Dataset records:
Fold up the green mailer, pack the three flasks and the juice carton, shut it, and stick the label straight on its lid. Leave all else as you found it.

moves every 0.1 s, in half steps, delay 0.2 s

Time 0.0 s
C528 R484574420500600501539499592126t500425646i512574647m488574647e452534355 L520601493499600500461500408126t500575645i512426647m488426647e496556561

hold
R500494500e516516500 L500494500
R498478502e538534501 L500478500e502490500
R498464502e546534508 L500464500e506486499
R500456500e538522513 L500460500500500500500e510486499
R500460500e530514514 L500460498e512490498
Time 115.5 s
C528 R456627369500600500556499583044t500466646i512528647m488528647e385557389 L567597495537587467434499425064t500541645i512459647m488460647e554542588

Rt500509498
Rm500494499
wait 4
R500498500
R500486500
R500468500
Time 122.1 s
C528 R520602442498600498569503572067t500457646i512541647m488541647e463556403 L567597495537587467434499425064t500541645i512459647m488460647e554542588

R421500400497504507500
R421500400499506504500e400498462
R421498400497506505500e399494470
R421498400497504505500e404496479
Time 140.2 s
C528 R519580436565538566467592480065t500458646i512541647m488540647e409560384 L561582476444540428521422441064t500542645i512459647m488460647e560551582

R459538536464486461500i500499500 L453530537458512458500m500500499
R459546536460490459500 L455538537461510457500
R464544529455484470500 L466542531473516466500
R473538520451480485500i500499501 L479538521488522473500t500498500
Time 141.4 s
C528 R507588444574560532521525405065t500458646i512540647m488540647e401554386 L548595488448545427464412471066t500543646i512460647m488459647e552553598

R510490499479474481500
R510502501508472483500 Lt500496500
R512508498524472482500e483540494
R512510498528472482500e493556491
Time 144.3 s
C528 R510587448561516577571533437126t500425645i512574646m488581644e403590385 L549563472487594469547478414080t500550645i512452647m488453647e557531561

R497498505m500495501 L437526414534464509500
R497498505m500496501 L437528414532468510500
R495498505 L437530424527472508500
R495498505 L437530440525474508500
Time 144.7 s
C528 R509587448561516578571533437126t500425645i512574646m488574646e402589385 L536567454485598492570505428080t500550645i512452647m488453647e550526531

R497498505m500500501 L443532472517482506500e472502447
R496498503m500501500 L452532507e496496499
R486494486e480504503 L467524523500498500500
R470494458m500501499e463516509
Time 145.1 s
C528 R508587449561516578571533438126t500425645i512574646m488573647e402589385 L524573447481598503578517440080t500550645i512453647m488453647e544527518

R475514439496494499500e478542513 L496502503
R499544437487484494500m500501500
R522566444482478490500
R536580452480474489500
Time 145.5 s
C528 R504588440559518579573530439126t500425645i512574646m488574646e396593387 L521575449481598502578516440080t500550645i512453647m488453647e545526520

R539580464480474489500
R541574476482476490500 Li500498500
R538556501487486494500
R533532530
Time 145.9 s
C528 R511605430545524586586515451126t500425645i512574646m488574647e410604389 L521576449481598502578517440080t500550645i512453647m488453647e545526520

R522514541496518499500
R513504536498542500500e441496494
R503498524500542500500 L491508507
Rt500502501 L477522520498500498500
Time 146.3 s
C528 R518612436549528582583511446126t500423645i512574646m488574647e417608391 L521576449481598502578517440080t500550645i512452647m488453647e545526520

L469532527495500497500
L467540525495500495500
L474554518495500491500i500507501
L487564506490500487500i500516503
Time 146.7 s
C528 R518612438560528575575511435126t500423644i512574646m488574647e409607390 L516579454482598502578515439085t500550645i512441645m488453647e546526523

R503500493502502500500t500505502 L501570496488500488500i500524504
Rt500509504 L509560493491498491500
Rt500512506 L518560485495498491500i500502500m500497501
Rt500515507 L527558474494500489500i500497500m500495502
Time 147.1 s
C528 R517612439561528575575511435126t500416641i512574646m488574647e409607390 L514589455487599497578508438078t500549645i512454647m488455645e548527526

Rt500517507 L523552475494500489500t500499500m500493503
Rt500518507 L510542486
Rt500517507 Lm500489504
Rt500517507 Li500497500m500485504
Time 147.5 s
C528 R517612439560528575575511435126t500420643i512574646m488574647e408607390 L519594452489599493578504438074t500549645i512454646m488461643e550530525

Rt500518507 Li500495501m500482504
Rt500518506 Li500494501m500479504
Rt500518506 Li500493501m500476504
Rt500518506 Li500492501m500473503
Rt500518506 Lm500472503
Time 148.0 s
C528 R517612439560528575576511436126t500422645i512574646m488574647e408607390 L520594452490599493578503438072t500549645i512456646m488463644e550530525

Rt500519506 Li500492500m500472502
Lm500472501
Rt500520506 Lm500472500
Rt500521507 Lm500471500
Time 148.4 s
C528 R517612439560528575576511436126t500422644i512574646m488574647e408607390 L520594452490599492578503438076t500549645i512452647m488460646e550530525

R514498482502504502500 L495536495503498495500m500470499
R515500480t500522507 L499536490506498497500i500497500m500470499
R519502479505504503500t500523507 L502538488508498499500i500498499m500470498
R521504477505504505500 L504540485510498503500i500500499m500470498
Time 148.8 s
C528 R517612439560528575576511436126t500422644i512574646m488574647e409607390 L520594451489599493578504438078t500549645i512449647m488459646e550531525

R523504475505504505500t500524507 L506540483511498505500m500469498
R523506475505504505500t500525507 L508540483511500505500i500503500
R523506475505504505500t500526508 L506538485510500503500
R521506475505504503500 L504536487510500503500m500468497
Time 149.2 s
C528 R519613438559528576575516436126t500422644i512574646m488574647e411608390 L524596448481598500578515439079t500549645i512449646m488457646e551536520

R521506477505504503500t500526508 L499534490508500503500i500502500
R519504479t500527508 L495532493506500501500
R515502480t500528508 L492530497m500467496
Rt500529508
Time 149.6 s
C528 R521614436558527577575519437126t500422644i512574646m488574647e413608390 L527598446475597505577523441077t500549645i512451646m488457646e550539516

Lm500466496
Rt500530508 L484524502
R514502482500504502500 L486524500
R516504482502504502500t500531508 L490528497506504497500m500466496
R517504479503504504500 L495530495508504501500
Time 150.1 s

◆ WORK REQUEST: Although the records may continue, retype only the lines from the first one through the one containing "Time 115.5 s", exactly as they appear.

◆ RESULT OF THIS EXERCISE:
Fold up the green mailer, pack the three flasks and the juice carton, shut it, and stick the label straight on its lid. Leave all else as you found it.

moves every 0.1 s, in half steps, delay 0.2 s

Time 0.0 s
C528 R484574420500600501539499592126t500425646i512574647m488574647e452534355 L520601493499600500461500408126t500575645i512426647m488426647e496556561

hold
R500494500e516516500 L500494500
R498478502e538534501 L500478500e502490500
R498464502e546534508 L500464500e506486499
R500456500e538522513 L500460500500500500500e510486499
R500460500e530514514 L500460498e512490498
Time 115.5 s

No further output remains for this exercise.